Quick Links

Re: Adding basic NUMA awareness - Preliminary feedback and outline for an extensible approach

From:	Tomas Vondra <tomas(at)vondra(dot)me>
To:	Cédric Villemain <cedric(dot)villemain(at)data-bene(dot)io>, Andres Freund <andres(at)anarazel(dot)de>
Cc:	PostgreSQL Hackers <pgsql-hackers(at)lists(dot)postgresql(dot)org>
Subject:	Re: Adding basic NUMA awareness - Preliminary feedback and outline for an extensible approach
Date:	2025-07-10 15:20:50
Message-ID:	20537e21-3a32-4941-91eb-20bdfdb96e26@vondra.me
Views:	Whole Thread \| Raw Message \| Download mbox \| Resend email
Thread:
Lists:	pgsql-hackers

On 7/9/25 08:40, Cédric Villemain wrote:
>> On 7/8/25 18:06, Cédric Villemain wrote:
>>>
>>>
>>>
>>>
>>>
>>>
>>>> On 7/8/25 03:55, Cédric Villemain wrote:
>>>>> Hi Andres,
>>>>>
>>>>>> Hi,
>>>>>>
>>>>>> On 2025-07-05 07:09:00 +0000, Cédric Villemain wrote:
>>>>>>> In my work on more careful PostgreSQL resource management, I've come
>>>>>>> to the
>>>>>>> conclusion that we should avoid pushing policy too deeply into the
>>>>>>> PostgreSQL core itself. Therefore, I'm quite skeptical about
>>>>>>> integrating
>>>>>>> NUMA-specific management directly into core PostgreSQL in such a
>>>>>>> way.
>>>>>>
>>>>>> I think it's actually the opposite - whenever we pushed stuff like
>>>>>> this
>>>>>> outside of core it has hurt postgres substantially. Not having
>>>>>> replication in
>>>>>> core was a huge mistake. Not having HA management in core is
>>>>>> probably the
>>>>>> biggest current adoption hurdle for postgres.
>>>>>>
>>>>>> To deal better with NUMA we need to improve memory placement and
>>>>>> various
>>>>>> algorithms, in an interrelated way - that's pretty much impossible
>>>>>> to do
>>>>>> outside of core.
>>>>>
>>>>> Except the backend pinning which is easy to achieve, thus my
>>>>> comment on
>>>>> the related patch.
>>>>> I'm not claiming NUMA memory and all should be managed outside of core
>>>>> (though I didn't read other patches yet).
>>>>>
>>>>
>>>> But an "optimal backend placement" seems to very much depend on
>>>> where we
>>>> placed the various pieces of shared memory.

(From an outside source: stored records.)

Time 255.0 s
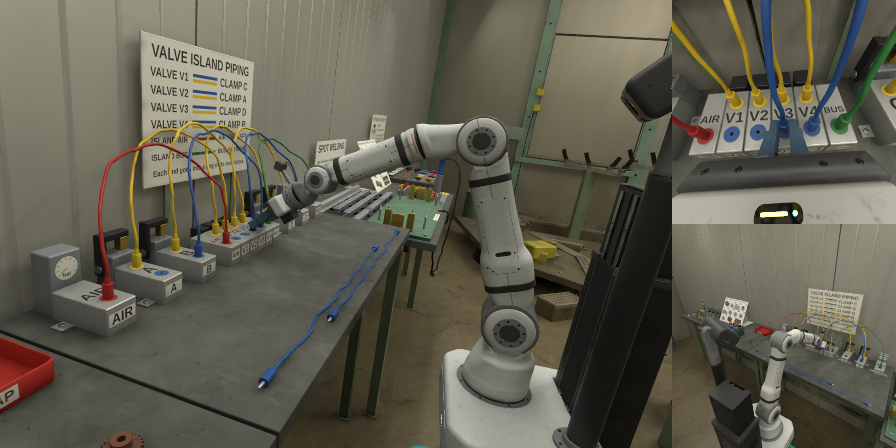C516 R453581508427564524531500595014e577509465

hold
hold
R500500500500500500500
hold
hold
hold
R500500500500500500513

Which the external module
>>>> will have trouble following, I suspect.
>>>>
>>>> I still don't have any idea what exactly would the external module do,
>>>> how would it decide where to place the backend. Can you describe some
>>>> use case with an example?
>>>>
>>>> Assuming we want to actually pin tasks from within Postgres, what I
>>>> think might work is allowing modules to "advise" on where to place the
>>>> task. But the decision would still be done by core.
>>>
>>> Possibly exactly what you're doing in proc.c when managing allocation of
>>> process, but not hardcoded in postgresql (patches 02, 05 and 06 are good
>>> candidates), I didn't get that they require information not available to
>>> any process executing code from a module.
>>>
>>
>> Well, it needs to understand how some other stuff (especially PGPROC
>> entries) is distributed between nodes. I'm not sure how much of this
>> internal information we want to expose outside core ...
>>
>>> Parts of your code where you assign/define policy could be in one or
>>> more relevant routines of a "numa profile manager", like in an
>>> initProcessRoutine(), and registered in pmroutine struct:
>>>
>>> pmroutine = GetPmRoutineForInitProcess();
>>> if (pmroutine != NULL &&
>>> pmroutine->init_process != NULL)
>>> pmroutine->init_process(MyProc);
>>>
>>> This way it's easier to manage alternative policies, and also to be able
>>> to adjust when hardware and linux kernel changes.
>>>
>>
>> I'm not against making this extensible, in some way. But I still
>> struggle to imagine a reasonable alternative policy, where the external
>> module gets the same information and ends up with a different decision.
>>
>> So what would the alternate policy look like? What use case would the
>> module be supporting?
>
>
> That's the whole point: there are very distinct usages of PostgreSQL in
> the field. And maybe not all of them will require the policy defined by
> PostgreSQL core.
>
> May I ask the reverse: what prevent external modules from taking those
> decisions ? There are already a lot of area where external code can take
> over PostgreSQL processing, like Neon is doing.
>

The complexity of making everything extensible in an arbitrary way. To
make it extensible in a useful, we need to have a reasonably clear idea
what aspects need to be extensible, and what's the goal.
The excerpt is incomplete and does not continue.